1599909 13:46:38.047689 fallocate(6, 0, 0, 34359738368) = 0

In the IOR cases without preallocation, the files are written sequentially, although there is a SEEK to the same file offset that would have been appended anyway.
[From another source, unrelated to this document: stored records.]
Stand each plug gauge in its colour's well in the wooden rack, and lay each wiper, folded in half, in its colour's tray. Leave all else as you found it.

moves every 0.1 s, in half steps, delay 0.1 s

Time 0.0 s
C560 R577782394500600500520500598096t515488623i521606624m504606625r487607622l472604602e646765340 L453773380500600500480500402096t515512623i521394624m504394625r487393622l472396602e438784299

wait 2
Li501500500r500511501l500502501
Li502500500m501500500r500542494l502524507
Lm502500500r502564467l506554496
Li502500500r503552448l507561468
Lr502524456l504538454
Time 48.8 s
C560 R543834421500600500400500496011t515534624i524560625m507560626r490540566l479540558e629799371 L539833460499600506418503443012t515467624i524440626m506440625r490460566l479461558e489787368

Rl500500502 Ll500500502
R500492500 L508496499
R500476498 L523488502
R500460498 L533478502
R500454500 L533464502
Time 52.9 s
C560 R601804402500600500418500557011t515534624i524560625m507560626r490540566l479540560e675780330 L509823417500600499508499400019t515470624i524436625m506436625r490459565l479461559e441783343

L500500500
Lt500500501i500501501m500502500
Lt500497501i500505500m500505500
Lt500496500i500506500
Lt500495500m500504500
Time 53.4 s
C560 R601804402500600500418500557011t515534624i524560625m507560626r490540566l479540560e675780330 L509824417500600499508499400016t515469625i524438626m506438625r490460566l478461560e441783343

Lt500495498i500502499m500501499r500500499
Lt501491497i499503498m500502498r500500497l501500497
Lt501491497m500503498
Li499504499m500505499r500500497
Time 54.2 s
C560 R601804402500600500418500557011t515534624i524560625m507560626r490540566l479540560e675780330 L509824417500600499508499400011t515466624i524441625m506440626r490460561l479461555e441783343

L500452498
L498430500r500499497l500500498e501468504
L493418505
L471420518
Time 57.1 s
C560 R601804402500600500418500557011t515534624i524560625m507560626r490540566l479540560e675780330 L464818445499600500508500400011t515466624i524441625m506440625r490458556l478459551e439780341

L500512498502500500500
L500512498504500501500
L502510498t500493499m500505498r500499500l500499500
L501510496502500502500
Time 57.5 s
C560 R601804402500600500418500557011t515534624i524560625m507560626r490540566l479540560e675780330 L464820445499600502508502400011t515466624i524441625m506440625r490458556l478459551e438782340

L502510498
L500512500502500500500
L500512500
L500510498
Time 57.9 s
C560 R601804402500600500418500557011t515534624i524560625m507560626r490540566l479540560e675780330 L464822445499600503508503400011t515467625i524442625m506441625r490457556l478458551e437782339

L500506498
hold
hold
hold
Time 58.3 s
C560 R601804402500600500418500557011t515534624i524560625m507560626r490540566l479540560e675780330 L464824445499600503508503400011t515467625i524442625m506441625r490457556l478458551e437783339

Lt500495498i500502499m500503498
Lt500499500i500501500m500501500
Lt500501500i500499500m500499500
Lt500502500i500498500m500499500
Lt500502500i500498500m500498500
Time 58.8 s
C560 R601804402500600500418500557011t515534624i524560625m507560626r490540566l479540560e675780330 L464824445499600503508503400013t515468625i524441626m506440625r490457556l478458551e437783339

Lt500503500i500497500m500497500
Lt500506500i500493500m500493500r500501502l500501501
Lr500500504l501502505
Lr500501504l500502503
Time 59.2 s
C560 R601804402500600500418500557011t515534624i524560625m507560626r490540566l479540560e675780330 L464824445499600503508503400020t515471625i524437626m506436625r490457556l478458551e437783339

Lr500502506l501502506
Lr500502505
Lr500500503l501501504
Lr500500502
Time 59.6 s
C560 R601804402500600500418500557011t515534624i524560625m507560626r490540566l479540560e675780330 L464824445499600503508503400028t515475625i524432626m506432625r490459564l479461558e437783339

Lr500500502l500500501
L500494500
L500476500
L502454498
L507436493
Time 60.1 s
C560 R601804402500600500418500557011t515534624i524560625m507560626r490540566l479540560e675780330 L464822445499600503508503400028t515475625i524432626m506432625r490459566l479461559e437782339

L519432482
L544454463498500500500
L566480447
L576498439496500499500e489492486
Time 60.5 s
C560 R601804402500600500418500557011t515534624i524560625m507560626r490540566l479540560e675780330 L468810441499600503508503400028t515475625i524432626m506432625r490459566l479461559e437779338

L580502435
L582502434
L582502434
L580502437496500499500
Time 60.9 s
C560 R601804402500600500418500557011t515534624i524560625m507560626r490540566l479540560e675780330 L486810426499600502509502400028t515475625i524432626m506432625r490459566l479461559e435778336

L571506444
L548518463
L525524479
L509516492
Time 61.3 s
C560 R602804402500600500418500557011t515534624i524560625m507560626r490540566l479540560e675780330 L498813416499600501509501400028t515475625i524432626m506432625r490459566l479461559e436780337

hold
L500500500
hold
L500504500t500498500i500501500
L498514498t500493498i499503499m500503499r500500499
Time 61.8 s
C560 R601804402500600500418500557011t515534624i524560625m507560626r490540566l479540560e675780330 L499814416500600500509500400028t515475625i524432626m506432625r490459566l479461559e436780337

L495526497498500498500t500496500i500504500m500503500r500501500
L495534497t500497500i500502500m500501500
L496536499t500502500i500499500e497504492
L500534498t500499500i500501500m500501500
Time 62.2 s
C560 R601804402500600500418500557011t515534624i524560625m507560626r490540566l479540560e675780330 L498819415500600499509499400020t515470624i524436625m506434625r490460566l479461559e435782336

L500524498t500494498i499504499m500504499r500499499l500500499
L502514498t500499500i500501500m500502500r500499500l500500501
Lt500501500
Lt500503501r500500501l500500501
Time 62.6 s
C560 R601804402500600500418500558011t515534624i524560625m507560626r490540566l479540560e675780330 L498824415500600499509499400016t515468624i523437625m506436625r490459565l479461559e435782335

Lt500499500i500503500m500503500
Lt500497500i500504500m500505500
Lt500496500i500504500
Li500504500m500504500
Snippet of strace of an IOR process handling writing one file:

1599661 12:17:18.744826 lseek(18, 4714397696, SEEK_SET) = 4714397696

1599661 12:17:18.744877 write(18, "\272\263\262e\0\0\0\0\10\0\0\0\0\0\0\0\272\263\262e\0\0\0\0\30\0\0\0\0\0\0\0\272\263\262e\0\0\0\0(\0\0\0\0\0\0\0\272\263\262e\0\0\0\08\0\0\0\0\0\0\0\272\263\262e\0\0\0\0H\0\0\0\0\0\0\0\272\263\262e\0\0\0\0X\0\0\0\0\0\0\0\272\263\262e\0\0\0\0h\0\0\0\0\0\0\0\272\263\262e\0\0\0\0x\0\0\0\0\0\0\0"..., 16777216) = 16777216

1599661 12:17:18.761087 lseek(18, 4731174912, SEEK_SET) = 4731174912

1599661 12:17:18.761133 write(18, "\272\263\262e\0\0\0\0\10\0\0\0\0\0\0\0\272\263\262e\0\0\0\0\30\0\0\0\0\0\0\0\272\263\262e\0\0\0\0(\0\0\0\0\0\0\0\272\263\262e\0\0\0\08\0\0\0\0\0\0\0\272\263\262e\0\0\0\0H\0\0\0\0\0\0\0\272\263\262e\0\0\0\0X\0\0\0\0\0\0\0\272\263\262e\0\0\0\0h\0\0\0\0\0\0\0\272\263\262e\0\0\0\0x\0\0\0\0\0\0\0"..., 16777216) = 16777216

1599661 12:17:18.777467 lseek(18, 4747952128, SEEK_SET) = 4747952128

1599661 12:17:18.777513 write(18, "\272\263\262e\0\0\0\0\10\0\0\0\0\0\0\0\272\263\262e\0\0\0\0\30\0\0\0\0\0\0\0\272\263\262e\0\0\0\0(\0\0\0\0\0\0\0\272\263\262e\0\0\0\08\0\0\0\0\0\0\0\272\263\262e\0\0\0\0H\0\0\0\0\0\0\0\272\263\262e\0\0\0\0X\0\0\0\0\0\0\0\272\263\262e\0\0\0\0h\0\0\0\0\0\0\0\272\263\262e\0\0\0\0x\0\0\0\0\0\0\0"..., 16777216) = 16777216

1599661 12:17:18.793840 lseek(18, 4764729344, SEEK_SET) = 4764729344

1599661 12:17:18.793887 write(18, "\272\263\262e\0\0\0\0\10\0\0\0\0\0\0\0\272\263\262e\0\0\0\0\30\0\0\0\0\0\0\0\272\263\262e\0\0\0\0(\0\0\0\0\0\0\0\272\263\262e\0\0\0\08\0\0\0\0\0\0\0\272\263\262e\0\0\0\0H\0\0\0\0\0\0\0\272\263\262e\0\0\0\0X\0\0\0\0\0\0\0\272\263\262e\0\0\0\0h\0\0\0\0\0\0\0\272\263\262e\0\0\0\0x\0\0\0\0\0\0\0"..., 16777216) = 16777216

The offset+lengths are sequential with no gaps.